Cloud-top height was computed by a variety of in situ and remote sensing methods. A strong inversion was always present in the vicinity of 20°S and was coincident with cloud top when clouds were present. The rawinsondes detect inversion base height from the coincident sharp rise in temperature and drop in humidity. The inversion base is identified as the minimum temperature below the strongest gradient of temperature in the lower 3 km of the troposphere. In 2001 and 2004–07 a NOAA 915-MHz wind profiler retrieved boundary layer inversion height more frequently from Bragg scattering at the gradient in atmospheric index of refraction at the inversion. In 2001, 2003, and 2008 cloud radar detected cloud-top height as the highest range gate containing cloud reflectivity above the radar noise threshold. Different measures of cloud-top height were found to agree when they coincided, though not all were available at any one time. Cloud-top height from cloud radar is found to be coincident within 10 m of inversion base height from radiosondes for stratocumulus clouds over the southeastern tropical Pacific.

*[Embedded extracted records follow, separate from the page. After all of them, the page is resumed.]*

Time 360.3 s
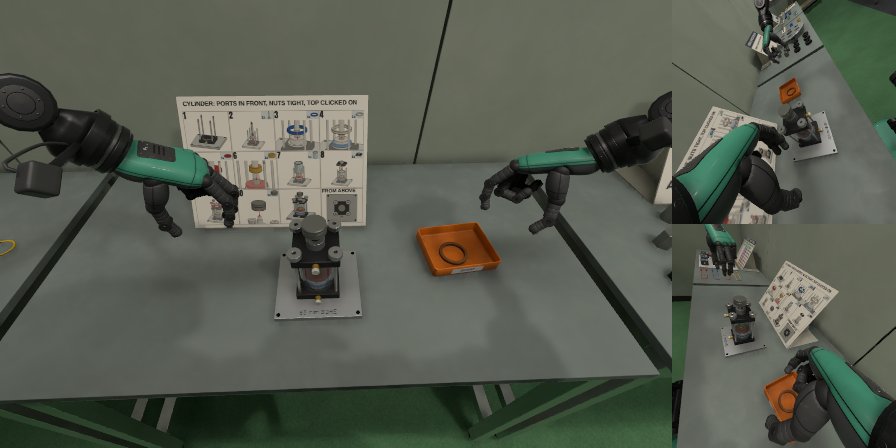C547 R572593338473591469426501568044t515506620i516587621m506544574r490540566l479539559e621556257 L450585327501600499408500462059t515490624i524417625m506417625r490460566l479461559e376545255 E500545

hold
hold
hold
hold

The 10-min 15th, 50th, and 85th percentiles of cloud-base height sampled every 20 s by pulsed lidar ceilometer are recorded in the synthesis dataset. These percentiles are less influenced by outliers than the mean. The ceilometer sometimes returns cloud-base height from clouds above or below the stratocumulus cloud layer. Solar noise is a problem for ceilometer cloud detection for high ranges when the sun was near zenith. For stratocumulus cloud-base height, we use the 85th percentile cloud-base height to minimize the contribution of boundary layer shallow cumulus below the stratocumulus and exclude cloud bases detected above the stratocumulus cloud top.
e. Aerosol concentrations
Aerosol number concentration (diameter D > 0.1 × 10−6 m) was measured by Texas A&M University (TAMU; Tomlinson et al. 2007) in 2003 and 2004. In 2005, 2006, and 2007 the number is computed as the sum of aerosols counted by a Particle Measurement Systems Lasair-II. TAMU aerosol concentrations are representative of variable time intervals, which we subsample to our uniform 10-min intervals. Differences between sensitivity of the two instrument platforms may affect the absolute accuracy, yet each detects relative changes in the size-resolved particle concentrations. In 2008 the Pacific Marine Environmental Laboratory (PMEL) measured aerosol concentrations and compositions aboard the ship (Bates et al. 2008; Hawkins et al. 2010; Yang et al. 2011; Allen et al. 2011). Three particle diameter bins were chosen to be uniform across both platforms: 0.1–0.3 μm, 0.3–1.0 μm, and >1.0 μm. Ammonium nitrate aerosol particles with diameter D > 0.1 μm have critical supersaturation less than 0.18%, while coarse mode aerosols D > 1 μm have critical supersaturation less than 0.01%. Hygroscopic particles of either size are likely to act as cloud condensation nuclei in a stratocumulus cloud. Aitken mode aerosol (D < 0.1 × 10−6 m) concentrations were measured by TAMU and PMEL. The largest particle bin measured by the Lasair-II is D > 5 × 10−6 m. In practice such large particles could be undersampled by 20%–90% because they collide with the walls of the particle counter inlet.
f. Radar observations
Doppler precipitation radar (C band, 5-cm wavelength) made range–height and azimuthal scans at different elevation angles every 3–10 min in 2001, 2004, and 2006–08. The C-band radar provides reflectivity and radial velocity within a 60-km radius of the ship. In 2001, 2003, and 2004 the vertically pointing NOAA millimeter-wavelength cloud radar (MMCR; 8.6 mm) measured clouds and precipitation from the ship (Kollias et al. 2004; Comstock et al. 2004, 2007). In VOCALS 2008 NOAA deployed a new vertically pointing motion-stabilized W-band (3 mm) Doppler cloud radar sensitive enough to detect clouds and capable of measuring precipitation drop and cloudy air vertical velocities (Moran et al. 2011). In VOCALS 2008 the NOAA W-band measured high-resolution cloud and precipitation reflectivity and vertical velocities, while the C band simultaneously sampled the larger surrounding area and mesoscale organization of precipitating structures (Ryan et al. 2002).
APPENDIX B
Surface Radiation and Cloud Forcing
Cloud radiative forcing is defined by the difference between the observed radiation and clear-sky fluxes S − S0 and R − R0. We model the clear-sky downwelling radiation S0 and R0 with the models of Iqbal (1988) and Hare et al. (2005) described in appendix A. Here, appendix B describes the methods used to analyzed the measured solar and longwave radiative fluxes and the radiative cloud forcing.
a. Solar radiation
We measure downwelling solar radiative flux S and overhead cloud fraction c. Each sample consists of a 10-min average. Geometrically, solar radiative fluxes S and S0 depend on the cosine of the solar zenith angle. Therefore we average over each day to get representative values.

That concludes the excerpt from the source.